The SEC Adopts Final Rules Concerning Proxy Voting Advice

Recently, the Securities and Exchange Commission has voted to adopt amendments related to proxy voting advice. This amendment was originally proposed in November 2021, and the amendments were finalized to avoid placing burdens on businesses. The concern was related to the timeliness of independent advice businesses. Now, the amendments have been enacted to address misperceptions related to liability standards with regard to proxy voting advice. The amendments are also designed to preserve the confidence of investors in the integrity of business advice.

SEC Chair Gary Gensler Targets Voting Advice

According to SEC Chair Gary Gensler, it is critical for investors who are clients of proxy advisory firms to receive timely, independent advice that allows them to make accurate decisions that align with their financial goals. He stated that these amendments address issues related to the independence and timeliness of proxy voting advice. To facilitate shareholder democracy, it is important for investors to get access to information in a timely manner. These amendments address that.

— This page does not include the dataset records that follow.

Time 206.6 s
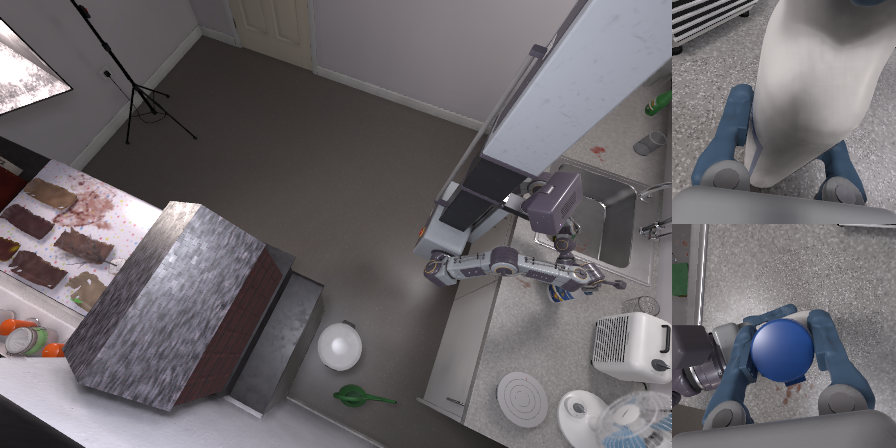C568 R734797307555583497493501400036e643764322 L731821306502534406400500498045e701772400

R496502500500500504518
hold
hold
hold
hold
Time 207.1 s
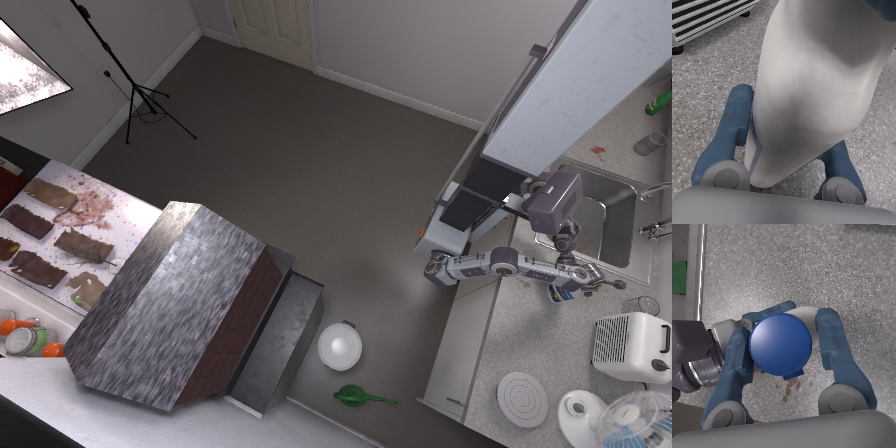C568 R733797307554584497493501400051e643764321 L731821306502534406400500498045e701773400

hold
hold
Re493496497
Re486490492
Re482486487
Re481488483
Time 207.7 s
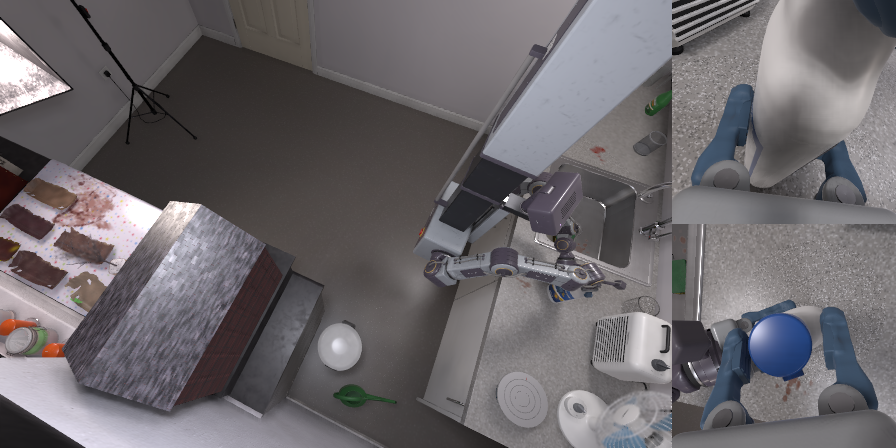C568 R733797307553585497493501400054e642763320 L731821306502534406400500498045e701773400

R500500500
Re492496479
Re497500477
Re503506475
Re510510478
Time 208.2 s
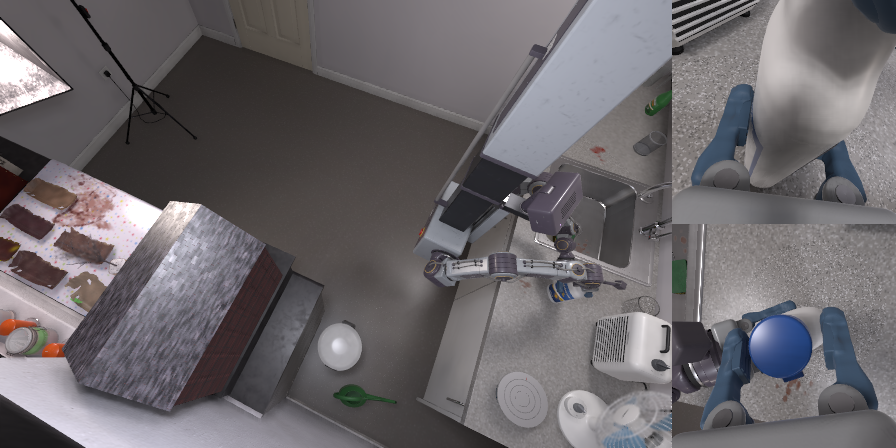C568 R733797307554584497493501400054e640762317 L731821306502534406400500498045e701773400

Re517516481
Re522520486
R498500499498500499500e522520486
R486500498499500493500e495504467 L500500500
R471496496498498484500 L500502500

The Final Amendments Address a Variety of Issues

The final amendments that were enacted by the SEC address a variety of concerns. First, they have rescinded two rules applicable to proxy voting advice businesses. They were adopted by the Commission in 2020, and they rescind conditions related to the availability of two exemptions from proxy rules information and filing requirements. Proxy holding advice businesses have often relied on these exemptions in the past to avoid providing information in a timely manner. Now, with these conditions removed, it should be easier for institutional investors to get their information on time.

Another amendment deletes changes made in 2020 to the proxy rules’ liability provision. The original change, instituted in 2020, has created a significant amount of confusion regarding the application of this provision to proxy voting advice. In essence, the rule undermined the goal it was designed to meet. Therefore, the change to the proxy rules’ liability provision has been eliminated.

Finally, the amendments also received guidance that the SEC issued in 2020. This guidance was related to investment advisers and their proxy voting obligations. This has been removed to clarify the responsibilities that business advice proxy voting firms have.

The Expected Impact of the Amendments

It remains to be seen exactly what type of impact these amendments will have. In the past, a lot of shareholders were confused about what to do with their proxy voting advice. As a result, they frequently reached out to advise businesses for help. Unfortunately, the advice did not always come in a timely manner, and investors did not always have the information they needed to make accurate decisions regarding their voting responsibilities.

Now, if these amendments have the intended impact, it should be easier for proxy voting advice businesses to understand what their obligations are. Then, they can provide timely advice to their clients. Right now, these amendments are available on the Federal Register, and after 60 days, they will become effective. The SEC will watch closely to see how the changes impact shareholder democracy.